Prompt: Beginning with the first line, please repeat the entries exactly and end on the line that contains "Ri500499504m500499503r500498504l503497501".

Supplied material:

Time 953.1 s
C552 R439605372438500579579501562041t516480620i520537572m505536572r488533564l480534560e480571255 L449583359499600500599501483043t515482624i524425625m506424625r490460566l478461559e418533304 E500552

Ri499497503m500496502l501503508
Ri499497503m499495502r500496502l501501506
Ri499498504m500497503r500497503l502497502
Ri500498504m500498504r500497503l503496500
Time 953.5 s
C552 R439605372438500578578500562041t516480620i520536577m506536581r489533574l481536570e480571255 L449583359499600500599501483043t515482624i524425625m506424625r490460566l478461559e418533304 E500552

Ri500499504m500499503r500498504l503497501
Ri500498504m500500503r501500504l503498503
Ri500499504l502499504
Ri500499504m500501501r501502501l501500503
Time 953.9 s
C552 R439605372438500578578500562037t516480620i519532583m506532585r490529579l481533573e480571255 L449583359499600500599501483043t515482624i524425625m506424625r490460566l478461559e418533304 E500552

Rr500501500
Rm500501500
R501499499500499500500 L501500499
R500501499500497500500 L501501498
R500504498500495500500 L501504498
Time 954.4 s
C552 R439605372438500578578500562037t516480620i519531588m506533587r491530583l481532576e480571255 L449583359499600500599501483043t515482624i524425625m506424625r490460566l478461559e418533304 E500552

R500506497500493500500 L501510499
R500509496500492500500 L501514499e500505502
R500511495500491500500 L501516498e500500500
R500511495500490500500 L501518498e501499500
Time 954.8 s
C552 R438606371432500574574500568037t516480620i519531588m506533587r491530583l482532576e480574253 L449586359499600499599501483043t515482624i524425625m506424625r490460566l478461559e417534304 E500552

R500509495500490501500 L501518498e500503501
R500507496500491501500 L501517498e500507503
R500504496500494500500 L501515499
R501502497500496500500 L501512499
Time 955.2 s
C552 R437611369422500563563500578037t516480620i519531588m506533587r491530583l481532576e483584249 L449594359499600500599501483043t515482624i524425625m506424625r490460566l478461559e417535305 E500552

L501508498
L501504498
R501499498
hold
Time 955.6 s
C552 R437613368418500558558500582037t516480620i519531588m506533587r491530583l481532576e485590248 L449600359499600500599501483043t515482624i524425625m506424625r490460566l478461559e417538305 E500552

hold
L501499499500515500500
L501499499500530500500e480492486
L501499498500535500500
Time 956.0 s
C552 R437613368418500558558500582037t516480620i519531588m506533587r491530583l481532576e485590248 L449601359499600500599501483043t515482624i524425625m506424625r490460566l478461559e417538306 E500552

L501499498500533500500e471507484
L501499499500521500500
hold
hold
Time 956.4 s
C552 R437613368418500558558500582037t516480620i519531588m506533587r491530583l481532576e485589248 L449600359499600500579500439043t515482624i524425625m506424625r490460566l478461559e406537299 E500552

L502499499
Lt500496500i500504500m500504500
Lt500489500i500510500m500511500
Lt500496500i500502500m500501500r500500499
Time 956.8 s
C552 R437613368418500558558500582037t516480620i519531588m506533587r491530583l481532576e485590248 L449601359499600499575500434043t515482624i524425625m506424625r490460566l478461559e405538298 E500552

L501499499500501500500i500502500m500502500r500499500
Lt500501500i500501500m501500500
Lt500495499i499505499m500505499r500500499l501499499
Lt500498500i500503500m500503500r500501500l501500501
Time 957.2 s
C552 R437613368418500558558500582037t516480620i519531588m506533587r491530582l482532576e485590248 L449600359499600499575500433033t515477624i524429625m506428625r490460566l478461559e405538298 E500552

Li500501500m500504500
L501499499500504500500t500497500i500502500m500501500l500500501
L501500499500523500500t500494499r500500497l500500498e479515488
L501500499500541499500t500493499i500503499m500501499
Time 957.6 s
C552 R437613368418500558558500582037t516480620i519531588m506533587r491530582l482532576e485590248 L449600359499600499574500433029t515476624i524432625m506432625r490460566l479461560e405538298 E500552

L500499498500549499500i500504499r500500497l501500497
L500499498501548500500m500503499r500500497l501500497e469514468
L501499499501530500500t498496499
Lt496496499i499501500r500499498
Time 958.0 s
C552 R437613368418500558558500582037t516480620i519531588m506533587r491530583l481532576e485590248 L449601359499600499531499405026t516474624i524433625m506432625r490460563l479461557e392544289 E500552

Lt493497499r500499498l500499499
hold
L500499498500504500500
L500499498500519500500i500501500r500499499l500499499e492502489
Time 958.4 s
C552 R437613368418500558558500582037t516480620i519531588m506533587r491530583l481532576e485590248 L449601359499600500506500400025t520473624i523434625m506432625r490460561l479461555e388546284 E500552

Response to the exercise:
Time 953.1 s
C552 R439605372438500579579501562041t516480620i520537572m505536572r488533564l480534560e480571255 L449583359499600500599501483043t515482624i524425625m506424625r490460566l478461559e418533304 E500552

Ri499497503m500496502l501503508
Ri499497503m499495502r500496502l501501506
Ri499498504m500497503r500497503l502497502
Ri500498504m500498504r500497503l503496500
Time 953.5 s
C552 R439605372438500578578500562041t516480620i520536577m506536581r489533574l481536570e480571255 L449583359499600500599501483043t515482624i524425625m506424625r490460566l478461559e418533304 E500552

Ri500499504m500499503r500498504l503497501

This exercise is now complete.